Tracking work efficiency can be the smartest move you make in this inflationary environment, revealing whether your growth is actually generating cash or quietly eroding.
In 2023, I received a call from a $100 million travel agency based in Florida. Out of the pandemic, their revenues rose 40%, up from $100 million to $140 million. Despite the increase, they found themselves “growing.”
Like many scale-ups, they began to throw more expensive people into the matter, even while they were guarding some kind of labor. As inflation became rampant it put even more pressure on wages and charged the company's vacation products faster than it increased prices.
Critical Ratio
To highlight the situation, I suggested that they are important in a critical ratio: the total margin dollars were divided by the total compensation. It includes not only total compensation including benefits and bonuses below the gross profit margin, but also total load compensation. As a baseline, this ratio was calculated from 2019.
By 2023, this ratio had fallen by half! The ever-increasing labor costs were consuming the ever-increasing margin.

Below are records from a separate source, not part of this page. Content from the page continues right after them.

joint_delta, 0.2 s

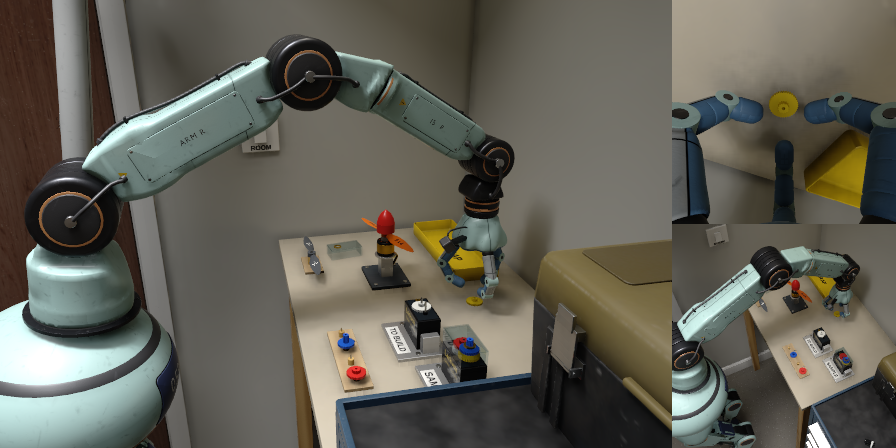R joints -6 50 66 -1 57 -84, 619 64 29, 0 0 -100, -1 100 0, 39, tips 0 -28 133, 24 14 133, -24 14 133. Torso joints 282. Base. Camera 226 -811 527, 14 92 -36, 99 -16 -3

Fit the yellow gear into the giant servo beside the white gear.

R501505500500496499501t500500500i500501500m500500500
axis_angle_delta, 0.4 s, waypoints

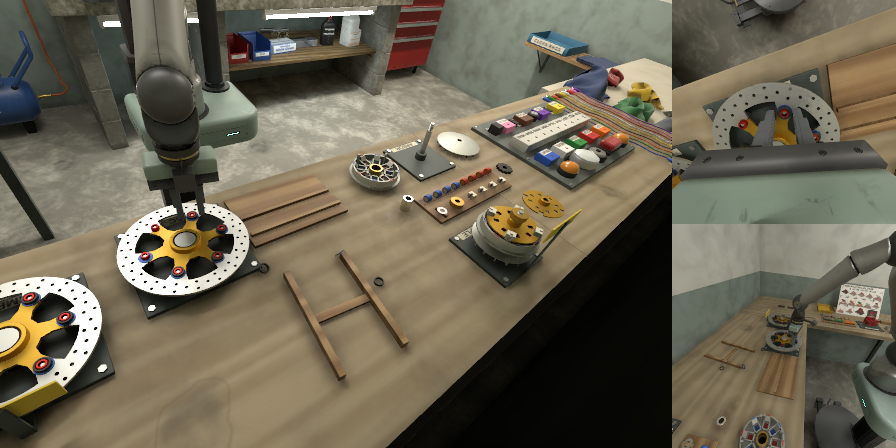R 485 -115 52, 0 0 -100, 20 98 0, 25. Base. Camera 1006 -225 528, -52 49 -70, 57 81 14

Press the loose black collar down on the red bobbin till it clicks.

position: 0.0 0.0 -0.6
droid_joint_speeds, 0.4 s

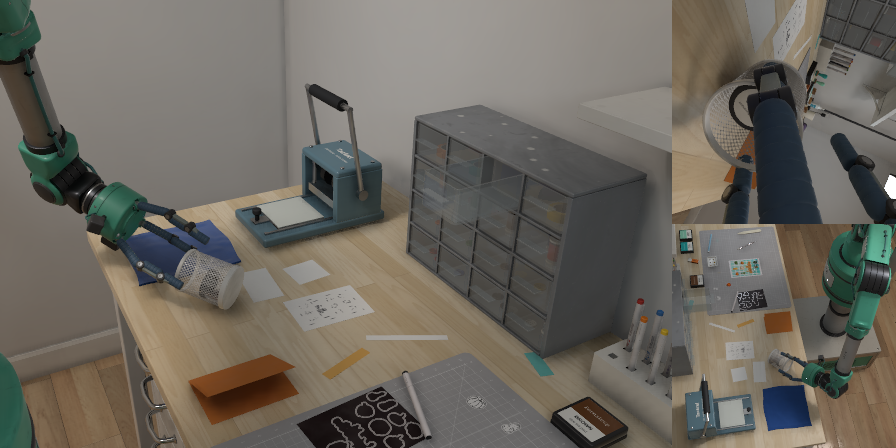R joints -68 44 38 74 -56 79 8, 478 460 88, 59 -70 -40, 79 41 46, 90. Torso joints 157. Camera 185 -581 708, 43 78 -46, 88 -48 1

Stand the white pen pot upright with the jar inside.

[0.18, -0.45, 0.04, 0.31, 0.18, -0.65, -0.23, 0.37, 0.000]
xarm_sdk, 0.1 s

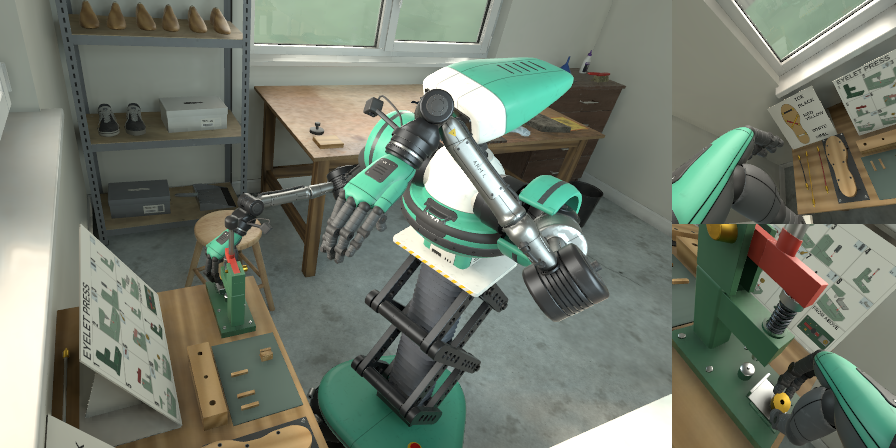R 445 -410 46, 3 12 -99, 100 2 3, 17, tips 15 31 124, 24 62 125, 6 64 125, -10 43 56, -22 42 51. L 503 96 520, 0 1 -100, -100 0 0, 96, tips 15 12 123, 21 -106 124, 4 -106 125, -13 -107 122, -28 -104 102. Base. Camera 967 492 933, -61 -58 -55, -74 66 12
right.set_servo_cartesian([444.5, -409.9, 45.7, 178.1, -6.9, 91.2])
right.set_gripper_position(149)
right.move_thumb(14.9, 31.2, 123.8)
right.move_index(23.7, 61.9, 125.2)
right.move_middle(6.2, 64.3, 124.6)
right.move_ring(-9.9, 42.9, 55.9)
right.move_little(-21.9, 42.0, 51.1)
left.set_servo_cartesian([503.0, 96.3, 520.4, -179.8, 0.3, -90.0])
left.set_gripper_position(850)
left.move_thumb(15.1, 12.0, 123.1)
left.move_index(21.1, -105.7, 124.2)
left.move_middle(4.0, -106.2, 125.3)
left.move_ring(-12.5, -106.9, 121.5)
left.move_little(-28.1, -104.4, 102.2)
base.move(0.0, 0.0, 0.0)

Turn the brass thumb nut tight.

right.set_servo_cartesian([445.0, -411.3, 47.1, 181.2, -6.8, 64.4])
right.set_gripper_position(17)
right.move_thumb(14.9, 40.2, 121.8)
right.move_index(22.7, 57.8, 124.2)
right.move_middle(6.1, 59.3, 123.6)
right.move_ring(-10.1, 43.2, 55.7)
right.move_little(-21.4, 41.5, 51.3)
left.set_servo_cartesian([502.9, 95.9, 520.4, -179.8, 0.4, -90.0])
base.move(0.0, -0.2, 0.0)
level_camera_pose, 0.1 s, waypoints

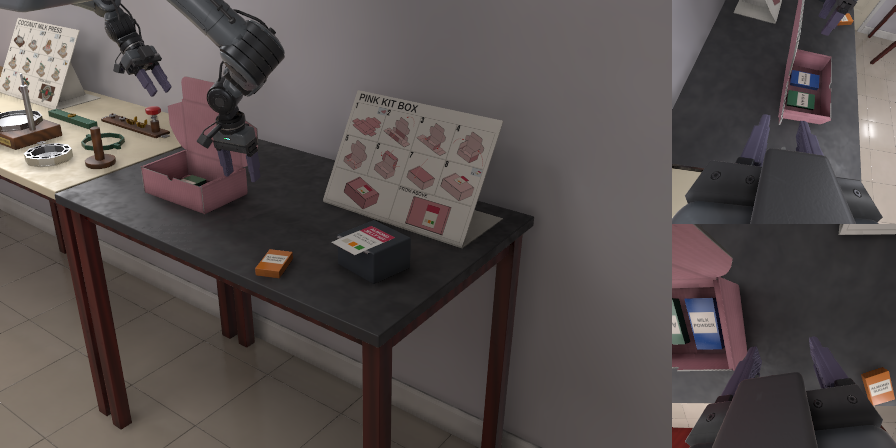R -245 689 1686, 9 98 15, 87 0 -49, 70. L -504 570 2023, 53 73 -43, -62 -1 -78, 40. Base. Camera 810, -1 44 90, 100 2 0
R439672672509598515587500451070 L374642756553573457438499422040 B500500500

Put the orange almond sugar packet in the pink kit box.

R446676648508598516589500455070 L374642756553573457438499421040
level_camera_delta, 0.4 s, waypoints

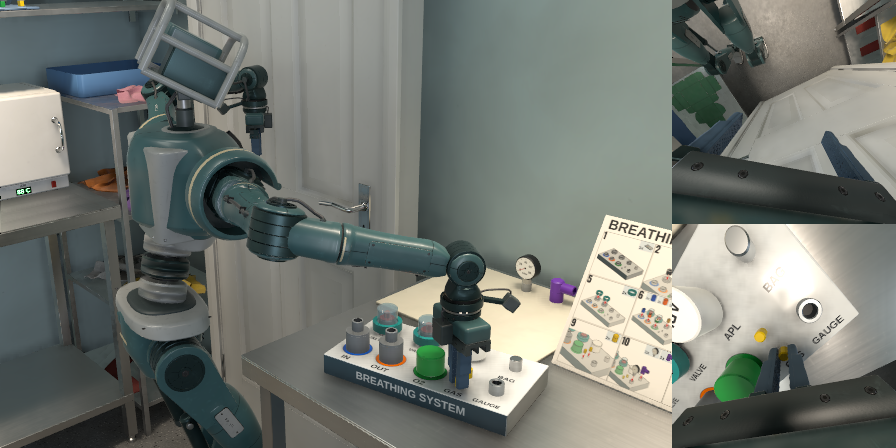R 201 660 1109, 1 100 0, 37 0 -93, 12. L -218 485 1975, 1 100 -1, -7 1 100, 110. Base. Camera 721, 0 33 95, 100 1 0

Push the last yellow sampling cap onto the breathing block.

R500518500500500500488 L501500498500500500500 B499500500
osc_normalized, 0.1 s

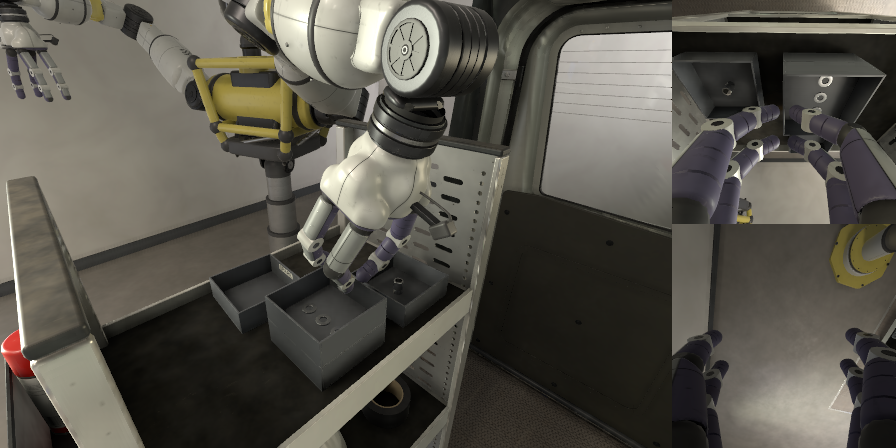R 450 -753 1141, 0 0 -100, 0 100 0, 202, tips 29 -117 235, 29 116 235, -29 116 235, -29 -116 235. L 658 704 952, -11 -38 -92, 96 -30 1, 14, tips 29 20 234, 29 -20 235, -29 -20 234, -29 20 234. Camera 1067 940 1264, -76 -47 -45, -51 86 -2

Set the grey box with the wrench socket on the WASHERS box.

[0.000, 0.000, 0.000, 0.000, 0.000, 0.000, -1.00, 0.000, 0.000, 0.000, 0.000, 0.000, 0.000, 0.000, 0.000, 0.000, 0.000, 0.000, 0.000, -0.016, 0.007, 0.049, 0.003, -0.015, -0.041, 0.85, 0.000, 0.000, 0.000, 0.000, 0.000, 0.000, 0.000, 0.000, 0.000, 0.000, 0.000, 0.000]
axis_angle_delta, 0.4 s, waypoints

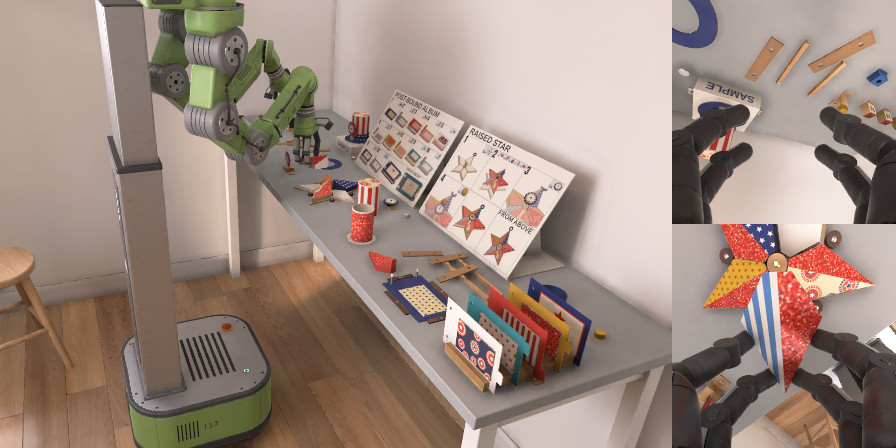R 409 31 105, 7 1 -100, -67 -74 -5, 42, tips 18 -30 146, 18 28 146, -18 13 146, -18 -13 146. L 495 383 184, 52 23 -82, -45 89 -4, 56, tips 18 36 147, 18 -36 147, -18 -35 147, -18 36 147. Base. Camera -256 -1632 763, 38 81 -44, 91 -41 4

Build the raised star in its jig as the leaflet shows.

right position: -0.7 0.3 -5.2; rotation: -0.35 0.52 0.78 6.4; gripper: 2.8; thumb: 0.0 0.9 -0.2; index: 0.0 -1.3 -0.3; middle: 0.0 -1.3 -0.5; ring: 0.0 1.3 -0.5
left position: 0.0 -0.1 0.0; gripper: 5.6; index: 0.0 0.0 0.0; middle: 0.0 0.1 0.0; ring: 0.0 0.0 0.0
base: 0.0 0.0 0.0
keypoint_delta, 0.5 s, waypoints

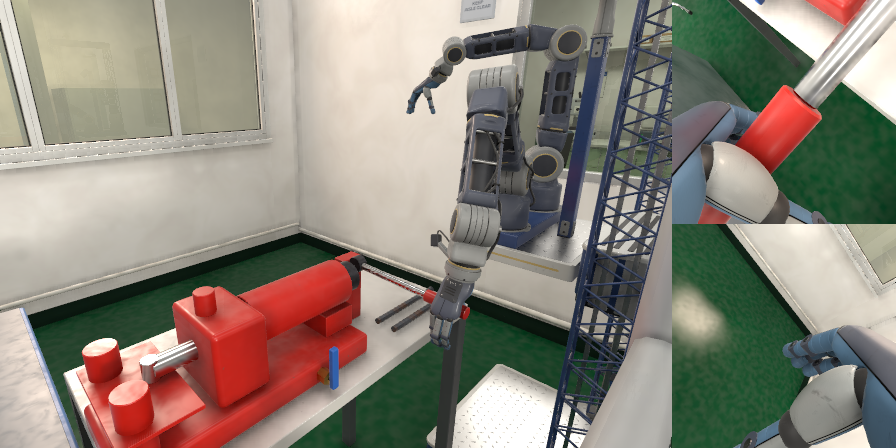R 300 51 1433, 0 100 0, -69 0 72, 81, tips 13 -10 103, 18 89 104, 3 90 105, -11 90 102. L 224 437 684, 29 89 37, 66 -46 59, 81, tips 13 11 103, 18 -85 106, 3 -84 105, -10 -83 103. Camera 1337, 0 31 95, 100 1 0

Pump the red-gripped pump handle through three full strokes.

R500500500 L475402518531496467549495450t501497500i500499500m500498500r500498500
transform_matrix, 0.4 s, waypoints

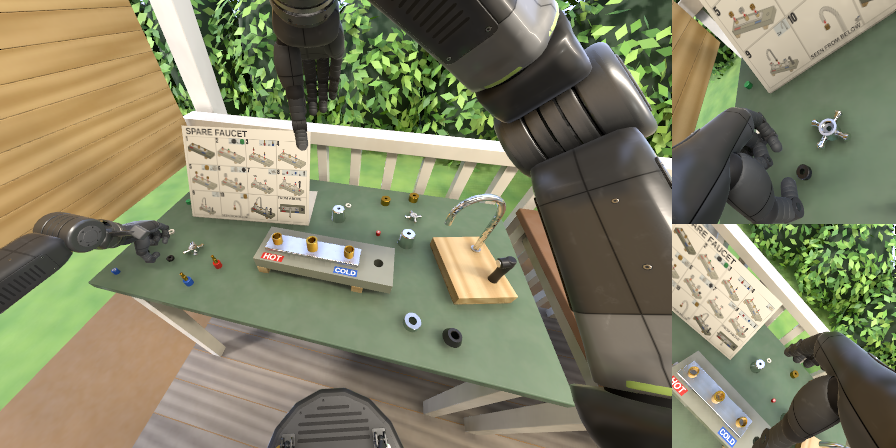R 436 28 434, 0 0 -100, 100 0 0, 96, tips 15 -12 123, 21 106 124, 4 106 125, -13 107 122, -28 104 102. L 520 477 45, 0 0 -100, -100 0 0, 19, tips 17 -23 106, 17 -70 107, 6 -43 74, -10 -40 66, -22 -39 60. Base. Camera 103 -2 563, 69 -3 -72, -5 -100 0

They made this ratio a key figure for 2024, began working with one of their coaches and used the cash flow story tool to analyze which levers they would move to improve their cash. The results were dramatic. The company has grown from $140 million to $200 million in revenue, and more importantly, it has brought this important ratio back to its 2019 level. They've returned with a considerable amount of cash generated.
Inflation stays here
Global pricing expert Hermann Simon says he faces an average annual inflation of 5% for the rest of the decade. And many companies are still working on higher transportation costs due to interest rates and ongoing wage pressures. In many cases, salary is the biggest expense. With accumulating modest tariffs, businesses are expected to see rising costs over the years.
This is why this labor efficiency ratio is so important, and I report it at the top of the finances that there are companies that I serve the committee. I encourage all companies to use 2019 as a baseline. It's a golden year for business when we've passed the Great Recession and came before the pandemic.
As far as you go in the right direction, that's not a problem. If not, here are three immediate actions:
1. Focus on pricing strategies. The commercial landscape and maintenance company in St. Louis began considering this ratio several years ago. As a result, they focused on the aggressive escalation clause of the three-year contract that begins in 2023. Despite wage pressure, the labor efficiency ratio has increased from 113 in the first quarter of 2024 to 131 in the first quarter of this year. And they are focusing on increasing this ratio to 165 over the next two years through increased labor productivity.
Don't know where to find efficiency? Check for Dan Heath reset. Six chapters to identify constraints to address, as well as some that fix them in just five days.
2. Fewer people paid more. In many cases, businesses cannot raise prices quickly enough to keep up with inflation. At the same time, when revenues spike, they are often adopted without proper onboarding or structure. It creates inefficiency.
You want to focus on getting less and less of all players. It really helps the denominator of our ratios. You can find someone who is three times more effective and pay twice as much. It's Costco's magic. Costco has now reached $30 per hour, but is the most efficient in generating revenue per dollar of salary in the industry.
3. Don't automate confusion. Use AI to make labor more productive, but learn from Elon Musk's mistakes and don't make the bot too fast. Remove the stupid things, streamline them, and automate them only at the end.
The most important thing you can do is pay attention to the total total margin dollar divided by the total reward. Place your company to start printing cash, like in 2019.